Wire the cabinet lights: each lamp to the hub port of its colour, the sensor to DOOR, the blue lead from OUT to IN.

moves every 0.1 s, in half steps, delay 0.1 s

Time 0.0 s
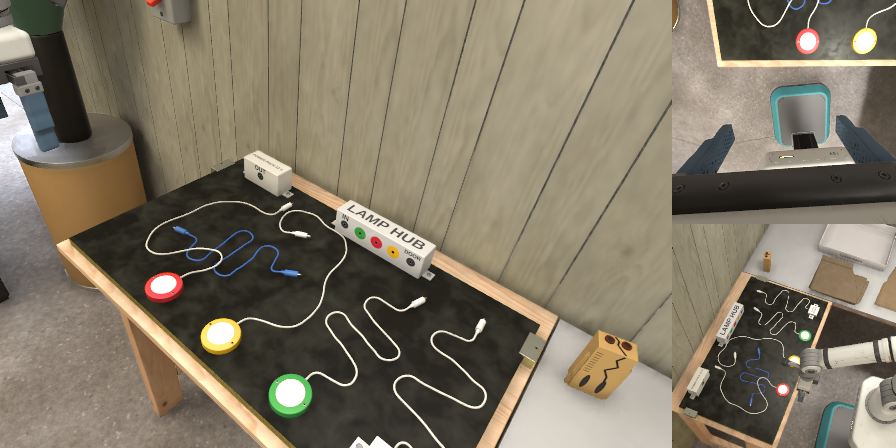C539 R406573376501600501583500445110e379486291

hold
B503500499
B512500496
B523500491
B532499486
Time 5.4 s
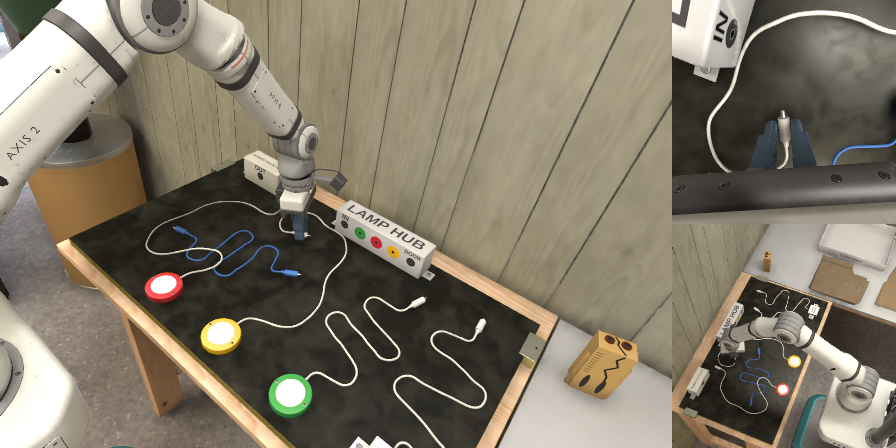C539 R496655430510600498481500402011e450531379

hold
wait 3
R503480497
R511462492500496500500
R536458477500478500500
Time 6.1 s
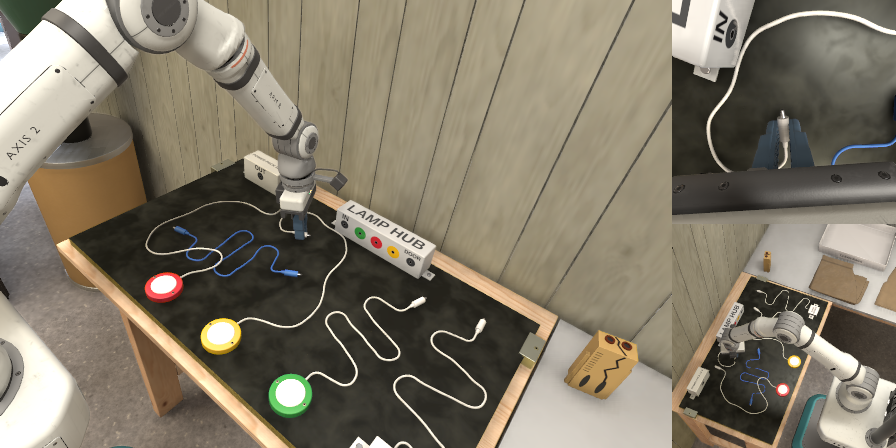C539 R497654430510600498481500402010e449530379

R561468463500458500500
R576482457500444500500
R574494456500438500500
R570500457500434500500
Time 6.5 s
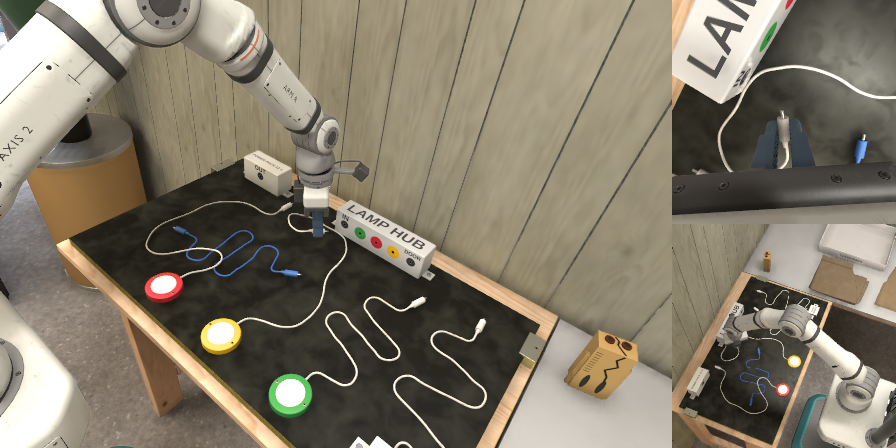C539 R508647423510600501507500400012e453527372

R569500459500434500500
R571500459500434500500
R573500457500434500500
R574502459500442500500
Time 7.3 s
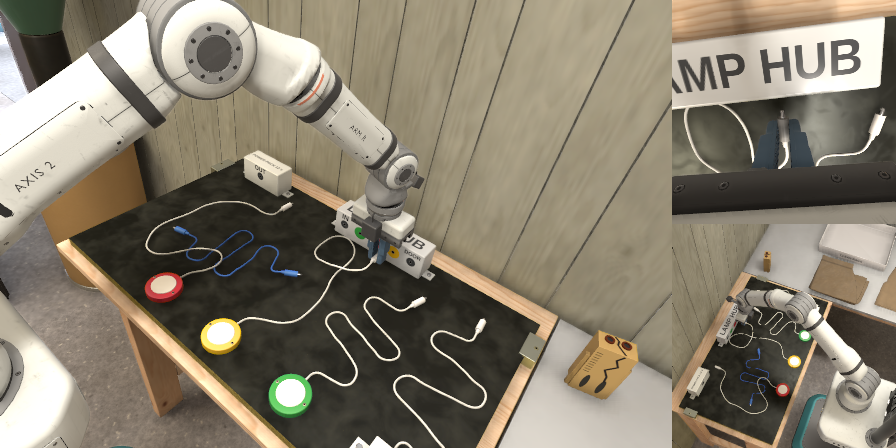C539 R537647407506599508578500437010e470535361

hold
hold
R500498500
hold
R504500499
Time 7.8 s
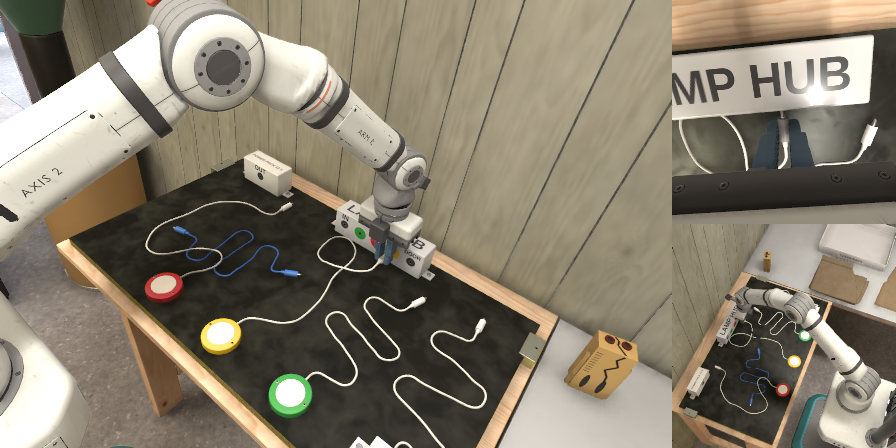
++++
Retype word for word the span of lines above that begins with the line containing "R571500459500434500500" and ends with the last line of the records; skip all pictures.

R571500459500434500500
R573500457500434500500
R574502459500442500500
Time 7.3 s
C539 R537647407506599508578500437010e470535361

hold
hold
R500498500
hold
R504500499
Time 7.8 s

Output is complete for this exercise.